The Saccharomyces Genome Database (SGD) stores nucleotide sequences for Saccharomyces cerevisiae, as well as other genomic and biological information. The SGD category is the MOD for the yeast Gene Database.

UniProt/TrEMBL

The UniProt database contains curated protein sequence information with good annotations for each sequence and a minimal level of redundancy. TrEMBL is a computer-generated supplement to the UniProt database that contains translations of DNA sequences from the EMBL (GenBank) database that are awaiting full annotation and inclusion in the UniProt database.

The UniProt/TrEMBL category of the Gene Database uses UniProt and TrEMBL accession numbers and entry names (referred to as UniProt/TrEMBL names) as gene identifiers.
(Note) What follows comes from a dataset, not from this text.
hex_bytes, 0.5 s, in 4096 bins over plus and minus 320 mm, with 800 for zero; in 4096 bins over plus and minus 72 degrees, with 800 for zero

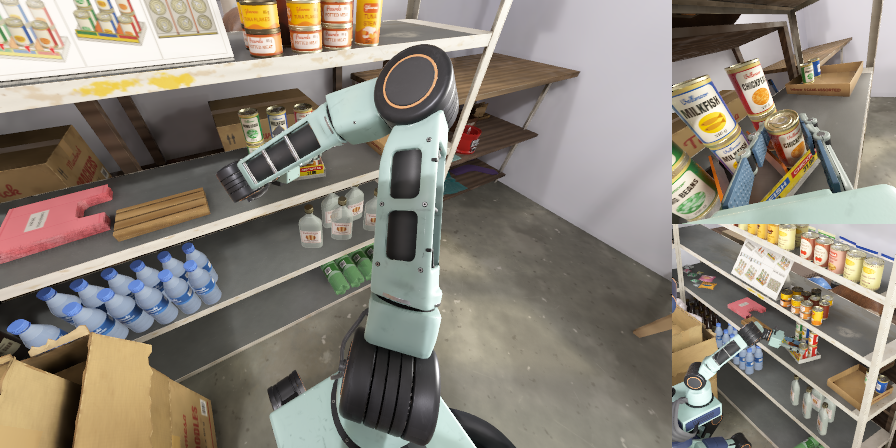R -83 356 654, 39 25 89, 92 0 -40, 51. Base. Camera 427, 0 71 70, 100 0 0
P16220 is an example of a UniProt accession number; CREB_HUMAN is an example of a UniProt name.

UniProt serves as the MOD category for the worm, dog, zebrafish and fruit fly Gene Databases.

UniGene

The UniGene database contains sets of non-redundant gene-oriented sequence clusters. It is created through automatic partitioning of GenBank sequences, and each UniGene cluster represents a unique gene. In addition to the UniGene table, the Gene Database also contains relationship tables relating the UniGene clusters to GenBank Accession numbers, Entrez Gene ID's and so on. For example, the UniGene-GenBank relationship table stores all the GenBank Accession numbers associated with each UniGene cluster.

WormBase

WormBase is a database containing nucleotide sequence and other genetic and genomic information for Caenorhabditis elegans. .

ZFIN

The ZebraFish Information Network (ZFIN) is a database containing gene and other information about Danio rerio, Zebrafish.

Other

The Other category contains gene identifiers added by the user that are not represented in any other Gene Table or Relationship Table. Situations where a user might add a gene identifier to the Other category include: adding genes with accession numbers from some gene ID system not included in the GenMAPP Gene Database or adding specific ID's for commercial cDNA clone sets. There are several methods by which you can add a gene identifier in the Other category. You can use the Gene Finder window to add ID's or you can do this by processing exceptions. Another option is to edit the Other table directly, through the Gene Database Manager.

Note: If you add IDs to the Other category, they will not color existing MAPPs in GenMAPP. In order to color MAPPs using Expression Datasets with IDs added to the Other category, you will need to create your own MAPPs containing the newly added IDs.

Gene Databases

Overview

Choosing the correct Gene Database for use with GenMAPP is a very important decision since the Gene Database is the backbone of GenMAPP and MAPPFinder.

Species-specific databases

GenMAPP.org currently supports and actively updates Gene Databases for the following species: Human (H.sapiens), Mouse (M.musculus), Rat (R.norvegicus), Yeast (S.cerevisiae), Worm (C.elegans), Dog (C.familiaris), Chicken (G.gallus), Cattle (B.taurus), Fruit Fly (D.melanogaster) and Zebrafish (D.rerio).

The following species-specific databases are available on request: Mosquito (A.gambiae), Honey Bee (A.mellifera), Fugu (F.rubripes), Chimpanzee (P.troglodytes) and Pufferfish (T.nigroviridis)

GenMAPP Converter Databases

The Converter Databases (for example Mm-Converter_20040411.gdb) are available for Mouse and Human and were designed to work with the Converter application to convert GenBank IDs in GenMAPP 1.0 formatted MAPPs and Expression Datasets to other ID types. The Converter Databases were designed specifically for the Converter and should not be used for regular GenMAPP purposes.

Other Species

GenMAPP.org will periodically create Gene Databases for additional species. These databases are listed on the GenMAPP download area. If your ID system of choice is not supported by GenMAPP, you can use the Gene Database Manager to add new gene systems and relationships.